How I Design for Learning

Designing instruction isn’t just about content—it’s about connection, clarity, and creating space for learners to grow. My approach blends evidence-based strategies with practical experience, drawing from both classroom teaching and adult learning theory. I prioritize structure, engagement, and relevance, ensuring that each learning experience is built not only to inform but to stick.

Curricular Cornerstones

  • Every learning experience starts with a clear destination
  • Relevance drives engagement and builds real-world connections
  • Practice and feedback turn information into long-term understanding

These principles guide my approach to everything from curriculum planning to quiz interactions. Whether building a self-paced module or facilitating a live session, I design with purpose, drawing on learning theory and lived experience to create training that works.

Backwards Design, Always

I was first introduced to backwards design through Understanding by Design by Wiggins and McTighe during my master’s program, and it immediately shaped how I approached curriculum. From that point on, I built every unit and learning experience with the end goal in mind—aligning objectives, assessments, and activities to ensure everything had a clear purpose.

Traditional instructional design cycle showing the steps: identify content, create assessments, and plan lessons.
Backwards design cycle starting with learning goals, followed by assessments, and then lesson planning.

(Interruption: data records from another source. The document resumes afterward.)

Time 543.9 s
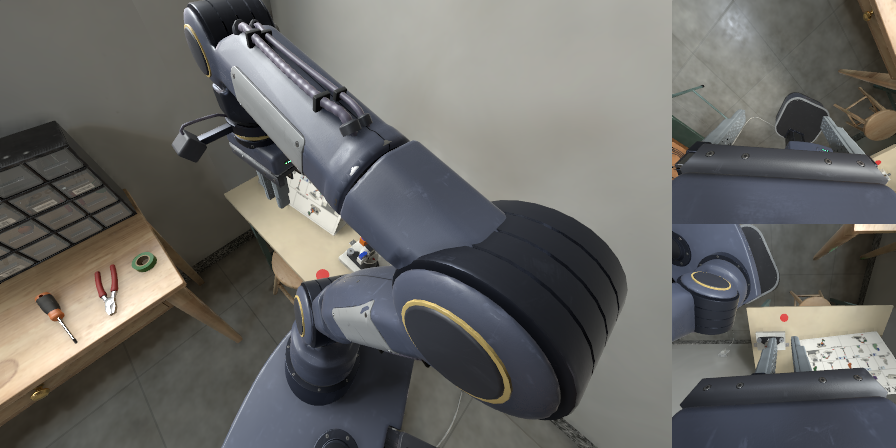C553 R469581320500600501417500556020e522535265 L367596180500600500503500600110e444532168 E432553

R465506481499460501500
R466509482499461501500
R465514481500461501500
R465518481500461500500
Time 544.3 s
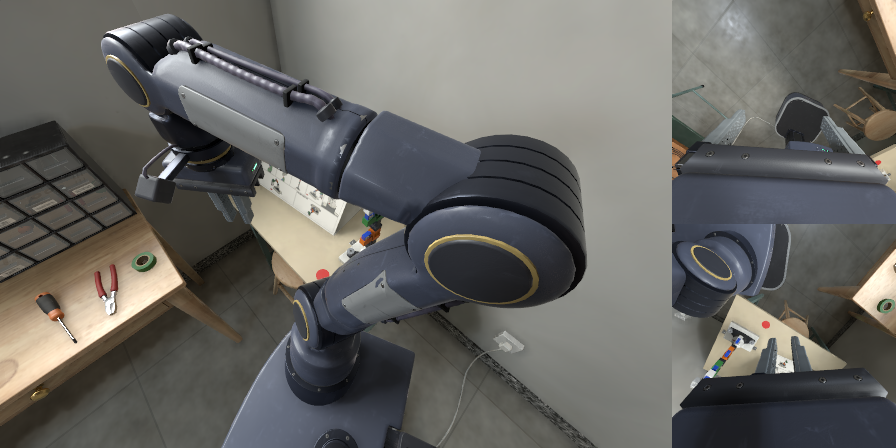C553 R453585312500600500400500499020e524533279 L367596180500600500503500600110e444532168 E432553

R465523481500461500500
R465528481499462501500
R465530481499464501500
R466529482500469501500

As I transitioned into instructional design, I noticed strong alignment between backwards design and common ID models like ADDIE and SAM—and I’ve adapted both into my process. ADDIE offers a broad structure: Analyze, Design, Develop, Implement, Evaluate. My approach focuses especially on the front end of that cycle, prioritizing deep analysis and intentional assessment before development begins.

SAM (Successive Approximation Model) also aligns with backwards design, especially when building modular or microlearning content. It supports rapid design cycles, allowing for low-fidelity prototyping, iterative feedback, and quick testing of ideas, which I integrate into both full-course development and individual asset creation.

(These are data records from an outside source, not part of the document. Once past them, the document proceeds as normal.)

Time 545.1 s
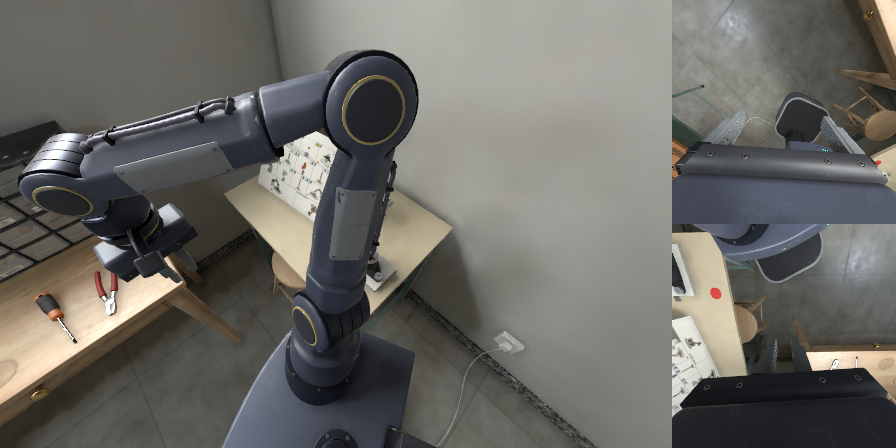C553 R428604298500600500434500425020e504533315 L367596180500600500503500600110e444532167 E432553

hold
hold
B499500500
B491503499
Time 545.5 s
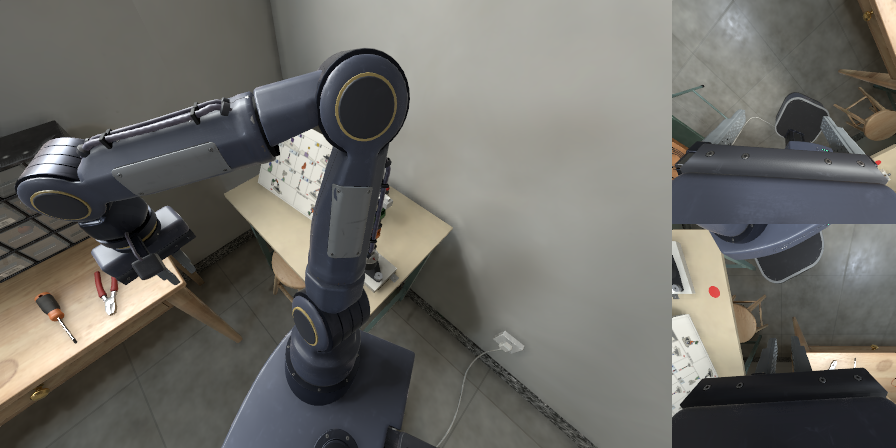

I also add a step before everything else: empathy. Borrowed from UX design, this phase helps me better understand learners’ needs and the root of the performance problem before designing solutions. It’s especially important when retrofitting or supplementing existing training—ensuring new content fits into a cohesive learning journey rather than feeling tacked on.

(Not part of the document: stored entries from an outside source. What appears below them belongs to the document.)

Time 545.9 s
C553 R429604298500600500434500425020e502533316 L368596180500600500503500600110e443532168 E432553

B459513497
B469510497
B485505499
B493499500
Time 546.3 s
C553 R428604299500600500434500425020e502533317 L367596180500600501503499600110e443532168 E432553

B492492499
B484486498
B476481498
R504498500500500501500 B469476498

These frameworks aren’t separate—they work together. Whether I’m designing a standalone module or a comprehensive program, I draw from backwards design, ADDIE, and SAM to create learning experiences that are thoughtful, testable, and grounded in what learners really need to succeed.

Safe to Try, Built to Learn

Learning doesn’t happen all at once — it happens in the space between attempts, in the feedback loop where learners can try, get it wrong, and try again. I design practice opportunities that aren’t just repetitive exercises, but meaningful moments of low-stakes exploration. Whether it’s a micro-decision in a scenario or a knowledge check that gives specific feedback, each interaction is a chance to build confidence before performance is on the line.

training, practice, feedback, and application shown as a continuous loop with arrows connecting and looping back between each stage to illustrate fluid, nonlinear learning

Feedback isn’t just an outcome — it’s an embedded part of the learning experience. I use it to guide, adjust, and affirm. And when learners know it’s safe to try (and fail), they’re more likely to engage deeply and retain what they learn.

Designing for Transfer

A training experience isn’t successful unless the learning sticks — and more importantly, transfers. My goal isn’t just to deliver information, but to design learning that shows up in the real world. That means focusing on authentic assessments, realistic scenarios, and practice opportunities that mirror actual tasks, decisions, or challenges learners face.

I design for transfer by identifying the core behaviors or knowledge that learners need to apply, and building in chances to reflect, try, fail, and adjust in a safe space. This could mean a branching scenario with feedback, a simulation-based assessment, or a guided reflection that helps learners connect training to their role.

When learning is designed with transfer in mind, it doesn’t just check a box — it changes behavior.